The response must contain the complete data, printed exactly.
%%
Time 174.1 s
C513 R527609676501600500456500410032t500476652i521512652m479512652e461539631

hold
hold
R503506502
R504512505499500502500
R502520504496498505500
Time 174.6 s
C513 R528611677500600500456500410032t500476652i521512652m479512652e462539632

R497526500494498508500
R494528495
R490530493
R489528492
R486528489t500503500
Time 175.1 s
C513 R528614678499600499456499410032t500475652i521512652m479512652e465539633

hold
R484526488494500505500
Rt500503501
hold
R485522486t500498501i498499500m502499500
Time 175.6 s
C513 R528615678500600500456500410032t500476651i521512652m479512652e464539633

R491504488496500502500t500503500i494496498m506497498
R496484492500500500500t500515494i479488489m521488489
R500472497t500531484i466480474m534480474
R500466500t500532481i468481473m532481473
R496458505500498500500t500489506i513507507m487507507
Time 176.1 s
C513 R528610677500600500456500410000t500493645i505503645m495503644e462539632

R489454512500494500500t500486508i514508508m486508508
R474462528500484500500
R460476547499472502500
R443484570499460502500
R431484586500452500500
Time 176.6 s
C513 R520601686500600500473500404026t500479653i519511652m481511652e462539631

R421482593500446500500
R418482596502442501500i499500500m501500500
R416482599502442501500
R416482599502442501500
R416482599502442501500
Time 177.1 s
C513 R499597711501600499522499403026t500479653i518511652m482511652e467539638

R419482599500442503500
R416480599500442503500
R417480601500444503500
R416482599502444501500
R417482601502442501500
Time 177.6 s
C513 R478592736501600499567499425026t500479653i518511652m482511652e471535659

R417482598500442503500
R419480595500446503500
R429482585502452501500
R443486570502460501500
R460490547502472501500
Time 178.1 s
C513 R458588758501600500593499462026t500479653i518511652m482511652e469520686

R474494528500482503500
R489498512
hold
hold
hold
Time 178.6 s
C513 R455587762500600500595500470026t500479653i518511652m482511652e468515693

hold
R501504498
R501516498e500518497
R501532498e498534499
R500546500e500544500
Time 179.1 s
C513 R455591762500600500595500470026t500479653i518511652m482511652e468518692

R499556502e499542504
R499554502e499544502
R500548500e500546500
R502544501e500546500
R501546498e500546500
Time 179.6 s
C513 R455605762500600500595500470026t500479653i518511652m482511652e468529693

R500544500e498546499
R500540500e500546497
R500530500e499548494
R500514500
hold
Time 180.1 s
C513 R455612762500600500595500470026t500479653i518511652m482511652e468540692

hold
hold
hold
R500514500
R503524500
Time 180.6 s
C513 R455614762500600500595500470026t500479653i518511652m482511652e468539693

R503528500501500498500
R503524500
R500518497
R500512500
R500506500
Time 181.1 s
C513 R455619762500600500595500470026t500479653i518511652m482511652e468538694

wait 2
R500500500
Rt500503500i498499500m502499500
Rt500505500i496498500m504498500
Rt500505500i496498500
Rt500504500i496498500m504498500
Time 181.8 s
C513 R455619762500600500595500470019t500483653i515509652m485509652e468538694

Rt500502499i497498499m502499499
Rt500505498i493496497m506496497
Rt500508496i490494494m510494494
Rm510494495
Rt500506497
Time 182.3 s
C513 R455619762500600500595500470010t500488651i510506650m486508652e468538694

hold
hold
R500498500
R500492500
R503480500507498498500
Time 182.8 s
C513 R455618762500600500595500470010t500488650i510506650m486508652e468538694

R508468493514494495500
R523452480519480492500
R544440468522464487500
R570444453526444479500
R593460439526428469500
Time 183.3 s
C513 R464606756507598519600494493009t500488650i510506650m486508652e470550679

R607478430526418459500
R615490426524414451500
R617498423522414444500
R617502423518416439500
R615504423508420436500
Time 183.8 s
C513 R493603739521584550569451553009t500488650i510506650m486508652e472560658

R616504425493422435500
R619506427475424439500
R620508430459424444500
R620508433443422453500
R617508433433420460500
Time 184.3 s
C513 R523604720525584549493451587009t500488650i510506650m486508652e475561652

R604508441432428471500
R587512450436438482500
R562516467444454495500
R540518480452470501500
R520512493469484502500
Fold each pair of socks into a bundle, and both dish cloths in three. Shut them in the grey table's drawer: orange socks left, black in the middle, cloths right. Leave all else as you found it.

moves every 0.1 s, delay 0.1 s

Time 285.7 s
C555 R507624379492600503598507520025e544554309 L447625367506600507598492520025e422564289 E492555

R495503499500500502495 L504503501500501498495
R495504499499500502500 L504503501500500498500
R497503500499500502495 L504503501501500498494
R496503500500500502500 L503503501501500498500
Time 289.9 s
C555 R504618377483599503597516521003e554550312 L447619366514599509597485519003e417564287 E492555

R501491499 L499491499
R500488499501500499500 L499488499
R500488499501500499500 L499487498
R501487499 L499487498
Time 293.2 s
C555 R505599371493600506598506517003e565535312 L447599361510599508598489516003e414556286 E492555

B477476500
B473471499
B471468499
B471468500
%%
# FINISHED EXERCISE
Time 174.1 s
C513 R527609676501600500456500410032t500476652i521512652m479512652e461539631

hold
hold
R503506502
R504512505499500502500
R502520504496498505500
Time 174.6 s
C513 R528611677500600500456500410032t500476652i521512652m479512652e462539632

R497526500494498508500
R494528495
R490530493
R489528492
R486528489t500503500
Time 175.1 s
C513 R528614678499600499456499410032t500475652i521512652m479512652e465539633

hold
R484526488494500505500
Rt500503501
hold
R485522486t500498501i498499500m502499500
Time 175.6 s
C513 R528615678500600500456500410032t500476651i521512652m479512652e464539633

R491504488496500502500t500503500i494496498m506497498
R496484492500500500500t500515494i479488489m521488489
R500472497t500531484i466480474m534480474
R500466500t500532481i468481473m532481473
R496458505500498500500t500489506i513507507m487507507
Time 176.1 s
C513 R528610677500600500456500410000t500493645i505503645m495503644e462539632

R489454512500494500500t500486508i514508508m486508508
R474462528500484500500
R460476547499472502500
R443484570499460502500
R431484586500452500500
Time 176.6 s
C513 R520601686500600500473500404026t500479653i519511652m481511652e462539631

R421482593500446500500
R418482596502442501500i499500500m501500500
R416482599502442501500
R416482599502442501500
R416482599502442501500
Time 177.1 s
C513 R499597711501600499522499403026t500479653i518511652m482511652e467539638

R419482599500442503500
R416480599500442503500
R417480601500444503500
R416482599502444501500
R417482601502442501500
Time 177.6 s
C513 R478592736501600499567499425026t500479653i518511652m482511652e471535659

R417482598500442503500
R419480595500446503500
R429482585502452501500
R443486570502460501500
R460490547502472501500
Time 178.1 s
C513 R458588758501600500593499462026t500479653i518511652m482511652e469520686

R474494528500482503500
R489498512
hold
hold
hold
Time 178.6 s
C513 R455587762500600500595500470026t500479653i518511652m482511652e468515693

hold
R501504498
R501516498e500518497
R501532498e498534499
R500546500e500544500
Time 179.1 s
C513 R455591762500600500595500470026t500479653i518511652m482511652e468518692

R499556502e499542504
R499554502e499544502
R500548500e500546500
R502544501e500546500
R501546498e500546500
Time 179.6 s
C513 R455605762500600500595500470026t500479653i518511652m482511652e468529693

R500544500e498546499
R500540500e500546497
R500530500e499548494
R500514500
hold
Time 180.1 s
C513 R455612762500600500595500470026t500479653i518511652m482511652e468540692

hold
hold
hold
R500514500
R503524500
Time 180.6 s
C513 R455614762500600500595500470026t500479653i518511652m482511652e468539693

R503528500501500498500
R503524500
R500518497
R500512500
R500506500
Time 181.1 s
C513 R455619762500600500595500470026t500479653i518511652m482511652e468538694

wait 2
R500500500
Rt500503500i498499500m502499500
Rt500505500i496498500m504498500
Rt500505500i496498500
Rt500504500i496498500m504498500
Time 181.8 s
C513 R455619762500600500595500470019t500483653i515509652m485509652e468538694

Rt500502499i497498499m502499499
Rt500505498i493496497m506496497
Rt500508496i490494494m510494494
Rm510494495
Rt500506497
Time 182.3 s
C513 R455619762500600500595500470010t500488651i510506650m486508652e468538694

hold
hold
R500498500
R500492500
R503480500507498498500
Time 182.8 s
C513 R455618762500600500595500470010t500488650i510506650m486508652e468538694

R508468493514494495500
R523452480519480492500
R544440468522464487500
R570444453526444479500
R593460439526428469500
Time 183.3 s
C513 R464606756507598519600494493009t500488650i510506650m486508652e470550679

R607478430526418459500
R615490426524414451500
R617498423522414444500
R617502423518416439500
R615504423508420436500
Time 183.8 s
C513 R493603739521584550569451553009t500488650i510506650m486508652e472560658

R616504425493422435500
R619506427475424439500
R620508430459424444500
R620508433443422453500
R617508433433420460500
Time 184.3 s
C513 R523604720525584549493451587009t500488650i510506650m486508652e475561652

R604508441432428471500
R587512450436438482500
R562516467444454495500
R540518480452470501500
R520512493469484502500
Fold each pair of socks into a bundle, and both dish cloths in three. Shut them in the grey table's drawer: orange socks left, black in the middle, cloths right. Leave all else as you found it.

moves every 0.1 s, delay 0.1 s

Time 285.7 s
C555 R507624379492600503598507520025e544554309 L447625367506600507598492520025e422564289 E492555

R495503499500500502495 L504503501500501498495
R495504499499500502500 L504503501500500498500
R497503500499500502495 L504503501501500498494
R496503500500500502500 L503503501501500498500
Time 289.9 s
C555 R504618377483599503597516521003e554550312 L447619366514599509597485519003e417564287 E492555

R501491499 L499491499
R500488499501500499500 L499488499
R500488499501500499500 L499487498
R501487499 L499487498
Time 293.2 s
C555 R505599371493600506598506517003e565535312 L447599361510599508598489516003e414556286 E492555

B477476500
B473471499
B471468499
B471468500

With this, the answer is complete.